08/21/2024
Rustcask
I recently released Rustcask to
Github and
crates.io.
Rustcask is a fast and efficient key-value storage engine implemented in Rust. It's based on
Bitcask, "A Log-Structured Hash Table for Fast Key/Value Data".
Here are some interesting sections that I've copied from the
README on Github:
Design
Bitcask
Rustcask follows the design of Bitcask very closely. A Rustcask directory is composed of data files. At any time,
there is only one active data file. Writes are appended to that data file, and once it reaches a certain size,
the file is closed and marked read-only.
An in-memory data structure (see
keydir.rs) maps each key to the data file and offset of the
most recently written value for that key. This means that reads require only a single disk seek.
On restarts, Rustcask traverses data files within the Rustcask directory to rebuild the keydir.
By writing values to disk sequentially, Bitcask and Rustcask are able to achieve high write throughput.
However, this append-only strategy means that stale (overwritten) values accumulate in the data files. This is why Bitcask and Rustcask
provide a
merge function, which compacts data files and removes stale keys.
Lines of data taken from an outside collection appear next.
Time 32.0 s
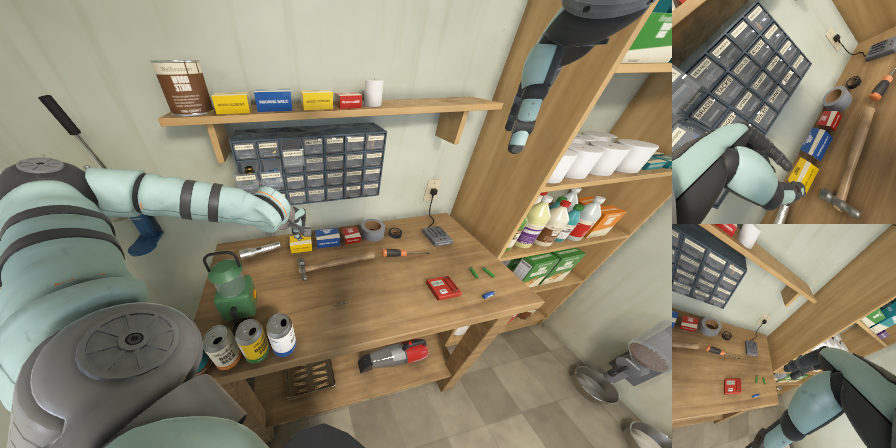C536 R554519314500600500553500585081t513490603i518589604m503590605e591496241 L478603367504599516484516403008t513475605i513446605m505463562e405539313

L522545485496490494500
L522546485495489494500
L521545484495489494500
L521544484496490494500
In production environments, managing background data file compaction
without affecting the key-value store's performance is a tricky problem.
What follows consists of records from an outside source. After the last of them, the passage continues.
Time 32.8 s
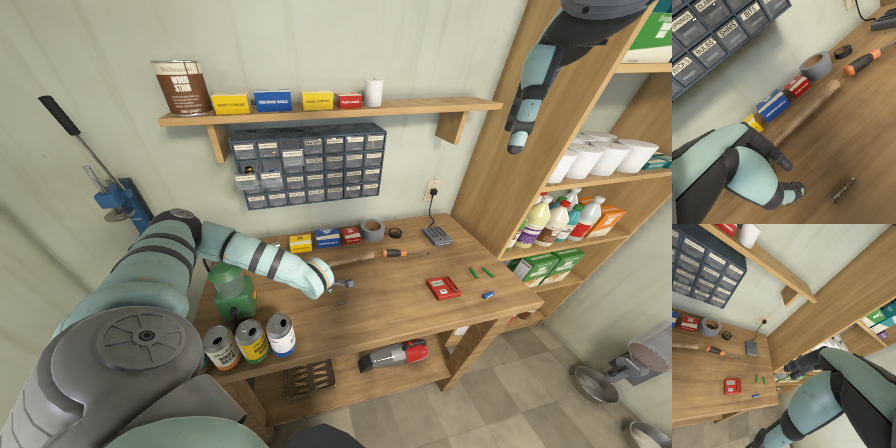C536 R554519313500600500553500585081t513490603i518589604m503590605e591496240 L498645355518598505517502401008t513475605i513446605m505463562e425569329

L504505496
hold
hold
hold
Rustcask vs. Log-Structured Merge-Trees (LSM-trees) like LevelDB
What are the benefits of Rustcask over LSM-tree-based storage engines?
Rustcask's design is much simpler than LSM-tree storage engines like LevelDB. As such, it's an easy code base to maintain.
Additionally, Rustcask has less read amplification than LevelDB. For example, as described in the
WiscKey paper, LevelDB has high read amplification because you may have to read up to 14
SSTable files to find the data you're looking for. In Rustcask, we store the entire keydir in memory,
which means that reads require only a single seek.
What are the benefits of LSM-trees like LevelDB over Rustcask
Rustcask stores the entire key-set in memory. If your key-set won't fit in memory, then LevelDB is a much better alternative
because LevelDB stores a sparse index of the key-set in memory.
LevelDB also supports efficient range queries because it writes values to disk in sorted order. Rustcask does not.
And finally, LevelDB is likely much more efficient in how it manages the background compaction process.
I used the
Divan crate for benchmarking Rustcask.
The benchmarks that I wrote are stored under the
benches directory.
I've found that for write-heavy workloads,
I'm able to achieve a write bandwidth that is very close to the max write bandwidth my disk supports:
On my local desktop,
I have a disk that supports up to 560 MB/s of sequential write throughput.
The
bench_writes workload shows that Rustcask is able to achieve up to 503 MB/s of write throughput.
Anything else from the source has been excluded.